El nacionalismo árabe que emerge / por Raúl Sohr

Publicado en 27 Febrero 2011

Las interrogantes apuntan a cuál será la fuerza política dominante en el nuevo Medio Oriente que comienza a dibujarse. Las primeras indicaciones apuntan a un marcado acento nacionalista.

Miércoles 23 de febrero de 2011 | Blogs

Es un fenómeno inédito. Millones de personas se rebelan en un país árabe tras el otro. Exigen empleo, salarios decentes, libertad y, por sobre todo, respeto. No es claro cuántas de las revueltas cuajarán en cambios de fondo. Es decir cuáles serán los procesos que podrán alcanzar la condición revolucionaria. Esto es una ruptura con el viejo régimen para dar paso a nuevas estructuras políticas. Es un proceso que está en pleno desarrollo y que, como se ha visto, tiene características distintas en las diversas naciones.

Las interrogantes apuntan a cuál será la fuerza política dominante en el nuevo Medio Oriente que comienza a dibujarse. Las primeras indicaciones apuntan a un marcado acento nacionalista. La profusión de banderas egipcias entre los manifestantes de la plaza Tahrir son elocuentes. Las declaraciones de decenas de entrevistados en forma espontánea resaltaban el orgullo de ser egipcios. Aunque los jóvenes alzados no avanzaron un programa, ya se aprecian algunas consecuencias económicas de sus reivindicaciones. Los militares han debilitado la presencia en el gabinete de quienes abogaban por la venta de las empresas estatales. El gobierno de transición ha desacelerado las políticas de libre mercado que venían aplicándose bajo el Presidente Hosni Mubarak.

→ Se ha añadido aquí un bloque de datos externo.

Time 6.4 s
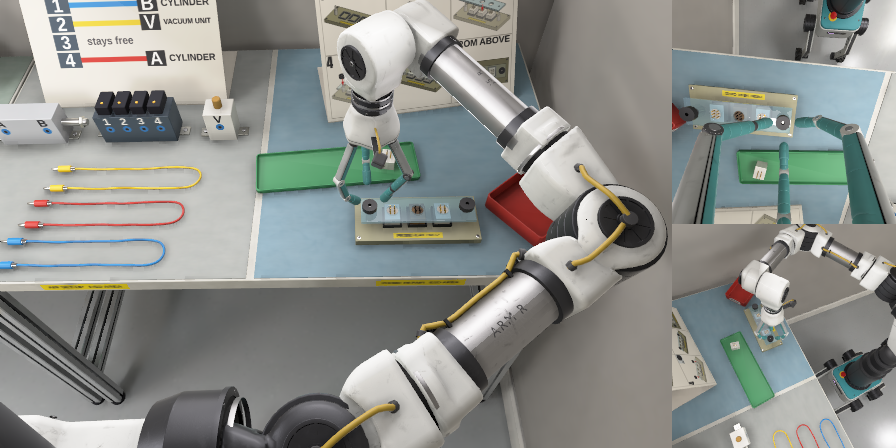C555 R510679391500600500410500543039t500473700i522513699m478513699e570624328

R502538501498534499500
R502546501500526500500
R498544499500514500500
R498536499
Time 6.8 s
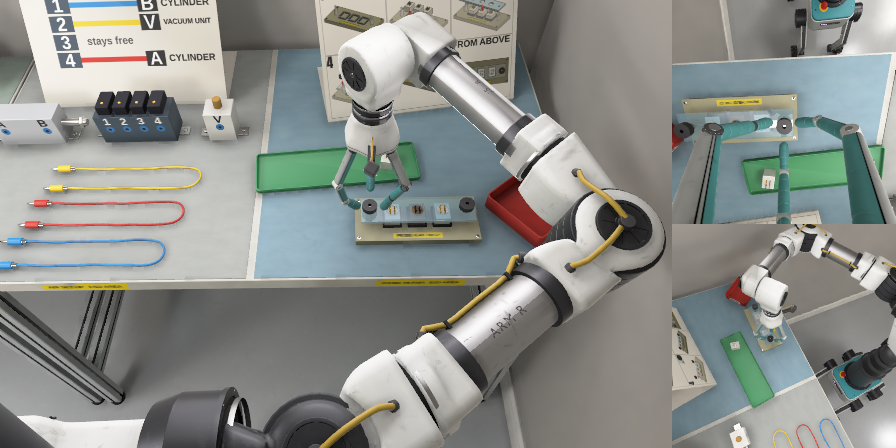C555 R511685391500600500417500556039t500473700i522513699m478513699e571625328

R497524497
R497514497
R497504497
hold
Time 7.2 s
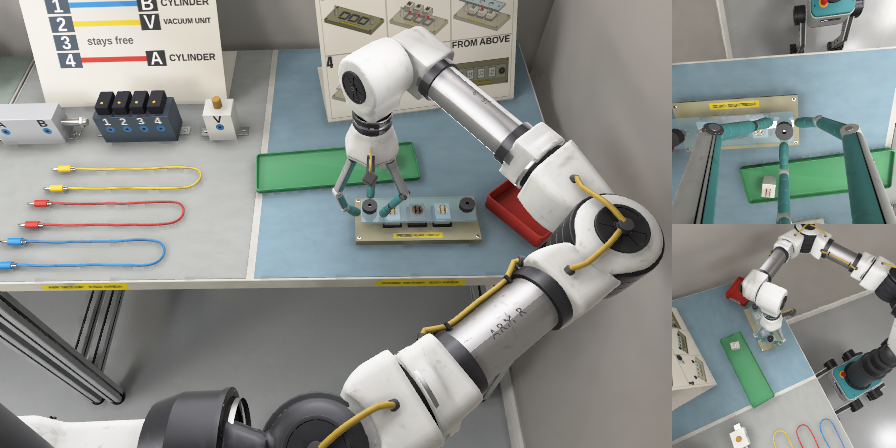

Otro tanto ha ocurrido en el pequeño reino de Bahréin. Allí los manifestantes coreaban: “Ni chiítas” (que constituyen el 80 por ciento de la población) “ni sunitas” (que suman menos del 20 pero gobiernan) “somos todos bahreiníes”.

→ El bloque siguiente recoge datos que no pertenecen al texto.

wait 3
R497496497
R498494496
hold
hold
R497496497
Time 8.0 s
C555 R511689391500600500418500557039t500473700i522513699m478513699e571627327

En Libia quizás emergen las señales más claras de las intenciones nacionalistas. El país ya se deslizado a una guerra civil cuyo resultado es incierto. En Bengazi los opositores al régimen del coronel Muamar Gadafi controlan la parte oriental. Allí están las mayores explotaciones petroleras. Se rumorea que una de las primeras medidas de los rebeldes será la nacionalización de empresas petroleras como la italiana ENI y otras. Gadafi, en la primera línea de la retórica antiimperialista, inició un proceso de apertura económica que entregó vastas explotaciones a grandes empresas petroleras internacionales.

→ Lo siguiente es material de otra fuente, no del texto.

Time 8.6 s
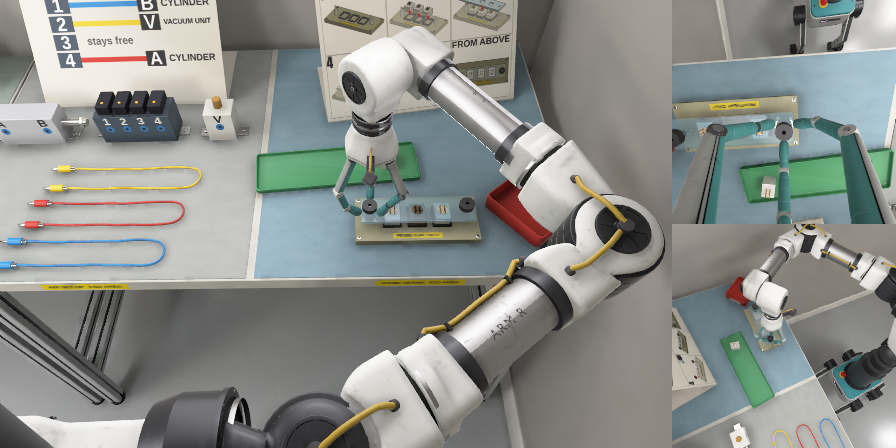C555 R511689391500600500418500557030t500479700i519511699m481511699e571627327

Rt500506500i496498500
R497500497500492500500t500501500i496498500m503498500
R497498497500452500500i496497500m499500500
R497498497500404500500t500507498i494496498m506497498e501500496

Occidente en los últimos tiempos ha desarrollado un discurso contra el fundamentalismo islámico. Pero a lo largo de la historia de la región siempre entró en alianza con los sectores conservadores islámicos para derrotar a las corrientes nacionalistas. Ello por la evidente razón que los nacionalistas árabes han buscado apropiarse del petróleo que han visto como la llave maestra para el desarrollo de sus países.

Es prematuro para vaticinar el curso de los acontecimientos, pero a juzgar por el nerviosismo de las grandes empresas petroleras, no les gusta el nuevo Medio Oriente. No en vano los viejos dictadores que son tumbados, pese a que oprimían y violaban derechos humanos, mantuvieron relaciones estrechas con el empresariado petrolero. Hoy se insinúa un nuevo capítulo en la ya vieja disputa sobre quien obtendrá los mayores beneficios del oro negro.